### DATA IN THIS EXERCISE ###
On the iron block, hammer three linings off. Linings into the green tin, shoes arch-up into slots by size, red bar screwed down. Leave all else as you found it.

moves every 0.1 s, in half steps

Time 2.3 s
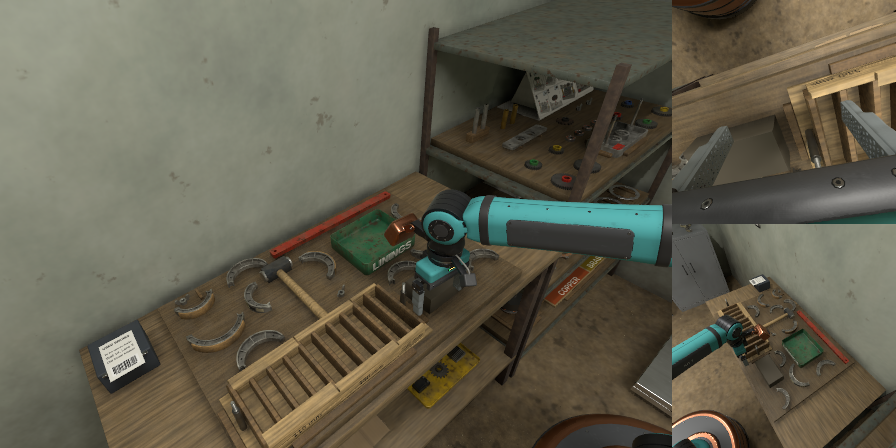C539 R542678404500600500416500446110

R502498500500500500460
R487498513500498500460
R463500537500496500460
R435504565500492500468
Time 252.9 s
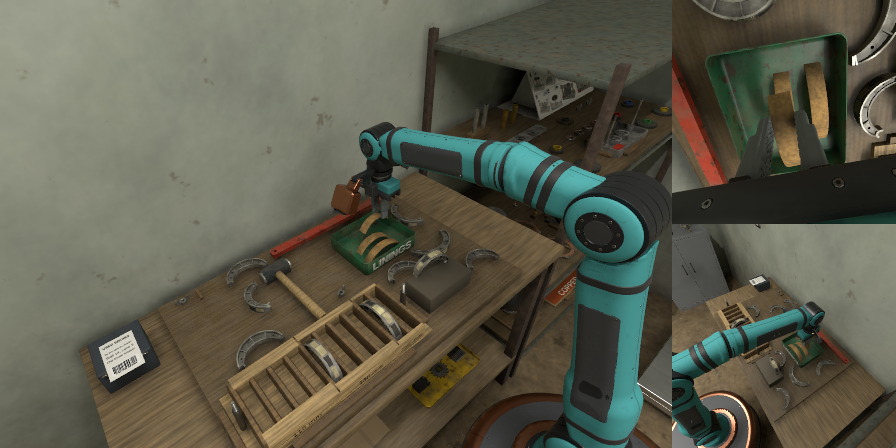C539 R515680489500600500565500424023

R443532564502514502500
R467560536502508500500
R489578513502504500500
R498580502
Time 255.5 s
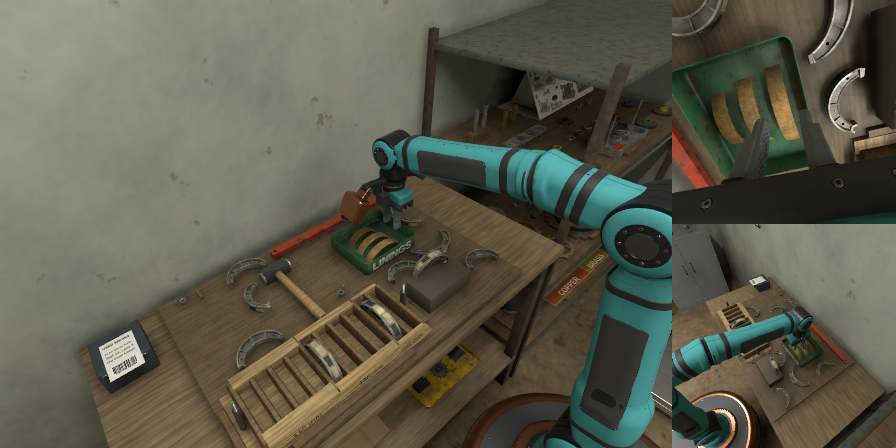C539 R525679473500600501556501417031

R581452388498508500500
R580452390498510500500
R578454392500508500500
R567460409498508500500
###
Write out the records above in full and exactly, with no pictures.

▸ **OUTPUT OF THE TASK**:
On the iron block, hammer three linings off. Linings into the green tin, shoes arch-up into slots by size, red bar screwed down. Leave all else as you found it.

moves every 0.1 s, in half steps

Time 2.3 s
C539 R542678404500600500416500446110

R502498500500500500460
R487498513500498500460
R463500537500496500460
R435504565500492500468
Time 252.9 s
C539 R515680489500600500565500424023

R443532564502514502500
R467560536502508500500
R489578513502504500500
R498580502
Time 255.5 s
C539 R525679473500600501556501417031

R581452388498508500500
R580452390498510500500
R578454392500508500500
R567460409498508500500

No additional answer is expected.